12 Citations (Scopus)

Abstract

Purpose: This study was performed to investigate the ability of recombinant human-bone morphogenic protein-2 immobilized on a heparin-grafted bone substrate to enhance the osteoblastic functions. Materials and Methods: The Bio-Oss®, not coated with any material, was used as a control group. In rhBMP-2-Bio-Oss® group, rhBMP-2 was coated with Bio-Oss® using only deep and dry methods (50 ng/mL, 24 h). In heparinized rhBMP-2-Bio-Oss® group, dopamine was anchored to the surface of Bio-Oss®, and coated with heparin. rhBMP-2 was immobilized onto the heparinized- Bio-Oss® surface. The release kinetics of the rhBMP-2-Bio-Oss® and heparinized rhBMP-2-Bio-Oss® were analyzed using an enzyme-linked immunosorbent assay. The biological activities of the MG63 cells on the three groups were investigated via cytotoxicity assay, cell proliferation assay, alkaline phosphatase (ALP) measurement, and calcium deposition determination. Statistical comparisons were carried out by one-way ANOVA test. Differences were considered statistically significant at *P<.05 and **P<.001. Results. The heparinized rhBMP-2-Bio-Oss® showed more sustained release compared to the rhBMP-2-Bio-Oss® over an extended time. In the measurement of the ALP activity, the heparinized group showed a significantly higher ALP activity when compared with the non-heparinized groups (P<.05). The MG63 cells cultivated in the group with rhBMP-2 showed increased calcium deposition, and the MG63 cells from the heparinized group increased more than those that were cultivated in the non-heparinized groups. Conclusion. Heparin increased the rhBMP-2 release amount and made sustained release possible, and heparinized Bio-Oss® with rhBMP-2 successfully improved the osteoblastic functions.

Original languageEnglish
Pages (from-to)145-151
Number of pages7
JournalJournal of Advanced Prosthodontics
Volume3
Issue number3
DOIs
Publication statusPublished - 2011 Dec 1

Fingerprint

Bone Substitutes
Osteoblasts
Immobilization
Heparin
Bone and Bones
Proteins
Alkaline Phosphatase
Bio-Oss
Immobilized Proteins
Calcium
Dopamine
Analysis of Variance
Enzyme-Linked Immunosorbent Assay
Cell Proliferation

Keywords

  • Bovine bone
  • Heparin
  • Osteoblast-like cell
  • RhBMP-2

ASJC Scopus subject areas

  • Dentistry (miscellaneous)
  • Oral Surgery

Cite this

The effect of immobilization of heparin and bone morphogenic protein-2 to bovine bone substitute on osteoblast-like cell's function. / Huh, Jung Bo; Kim, Sung Eun; Song, Se Kyung; Yun, Mi Jung; Shim, Ji Suk; Lee, Jeong Yol; Shin, Sang-Wan.

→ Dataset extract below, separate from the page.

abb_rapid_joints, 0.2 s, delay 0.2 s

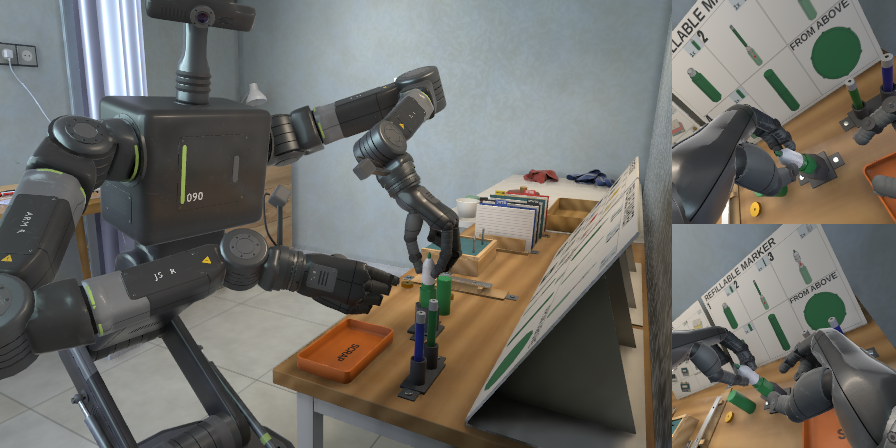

In: Journal of Advanced Prosthodontics, Vol. 3, No. 3, 01.12.2011, p. 145-151.

Research output: Contribution to journalArticle

Huh, Jung Bo ; Kim, Sung Eun ; Song, Se Kyung ; Yun, Mi Jung ; Shim, Ji Suk ; Lee, Jeong Yol ; Shin, Sang-Wan. / The effect of immobilization of heparin and bone morphogenic protein-2 to bovine bone substitute on osteoblast-like cell's function. In: Journal of Advanced Prosthodontics. 2011 ; Vol. 3, No. 3. pp. 145-151.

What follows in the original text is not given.